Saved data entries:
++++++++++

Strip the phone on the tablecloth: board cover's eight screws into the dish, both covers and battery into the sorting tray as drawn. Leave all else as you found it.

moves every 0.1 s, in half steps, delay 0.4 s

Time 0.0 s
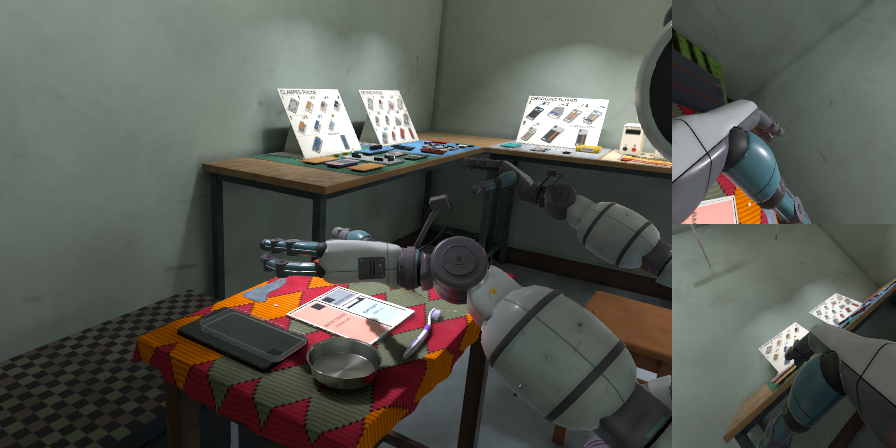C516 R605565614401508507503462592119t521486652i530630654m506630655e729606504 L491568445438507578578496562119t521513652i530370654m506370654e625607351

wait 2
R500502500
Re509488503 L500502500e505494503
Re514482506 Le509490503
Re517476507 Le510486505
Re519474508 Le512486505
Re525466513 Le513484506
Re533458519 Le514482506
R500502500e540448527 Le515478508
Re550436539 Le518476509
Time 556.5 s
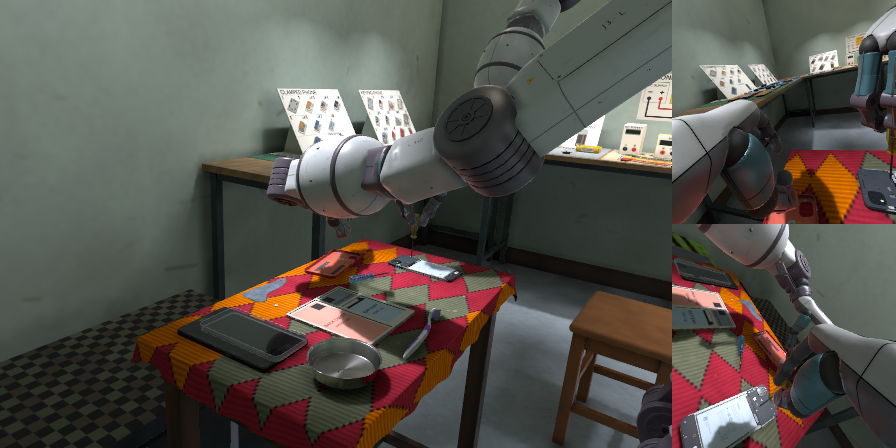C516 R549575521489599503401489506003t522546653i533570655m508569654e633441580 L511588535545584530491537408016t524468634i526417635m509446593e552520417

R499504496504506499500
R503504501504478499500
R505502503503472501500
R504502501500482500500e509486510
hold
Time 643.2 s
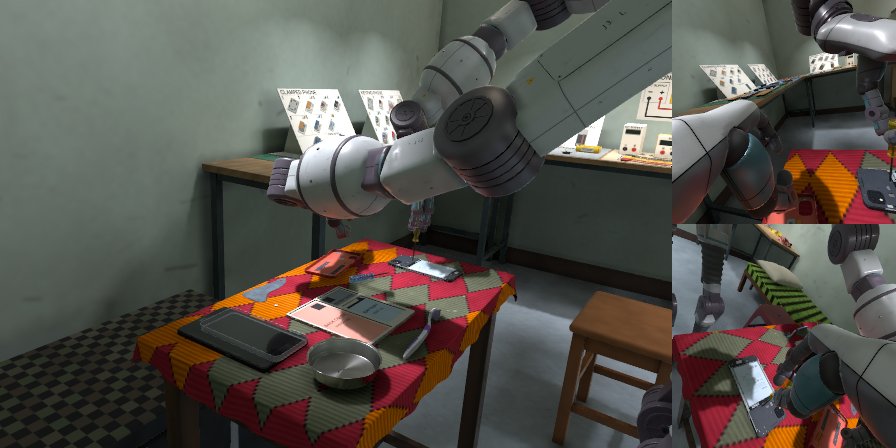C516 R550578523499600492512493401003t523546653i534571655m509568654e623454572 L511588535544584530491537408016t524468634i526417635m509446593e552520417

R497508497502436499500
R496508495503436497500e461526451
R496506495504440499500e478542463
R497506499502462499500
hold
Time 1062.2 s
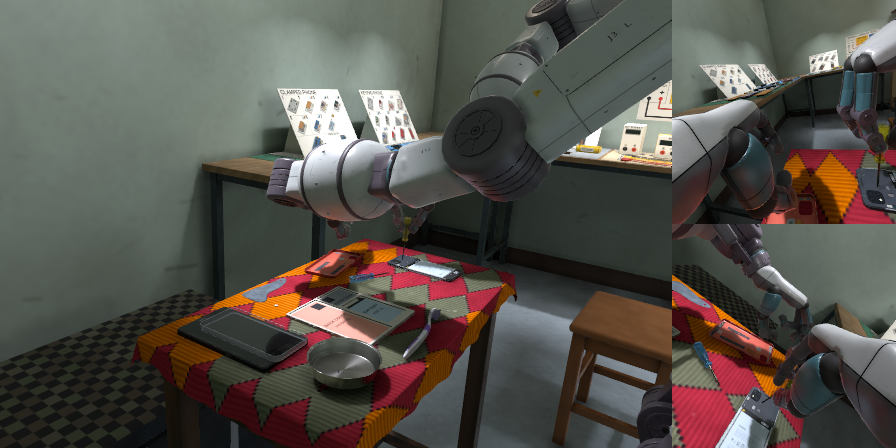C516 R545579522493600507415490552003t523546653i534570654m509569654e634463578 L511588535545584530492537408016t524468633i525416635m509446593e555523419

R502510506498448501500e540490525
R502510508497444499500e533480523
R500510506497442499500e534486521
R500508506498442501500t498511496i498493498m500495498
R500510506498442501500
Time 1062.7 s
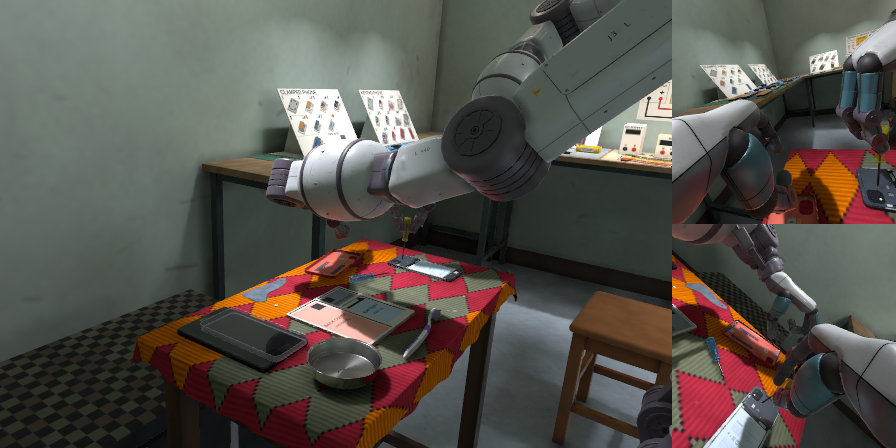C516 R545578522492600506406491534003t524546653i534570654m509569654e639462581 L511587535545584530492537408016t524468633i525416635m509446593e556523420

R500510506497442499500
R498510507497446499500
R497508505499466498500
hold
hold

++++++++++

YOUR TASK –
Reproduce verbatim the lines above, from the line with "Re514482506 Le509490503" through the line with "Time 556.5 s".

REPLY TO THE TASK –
Re514482506 Le509490503
Re517476507 Le510486505
Re519474508 Le512486505
Re525466513 Le513484506
Re533458519 Le514482506
R500502500e540448527 Le515478508
Re550436539 Le518476509
Time 556.5 s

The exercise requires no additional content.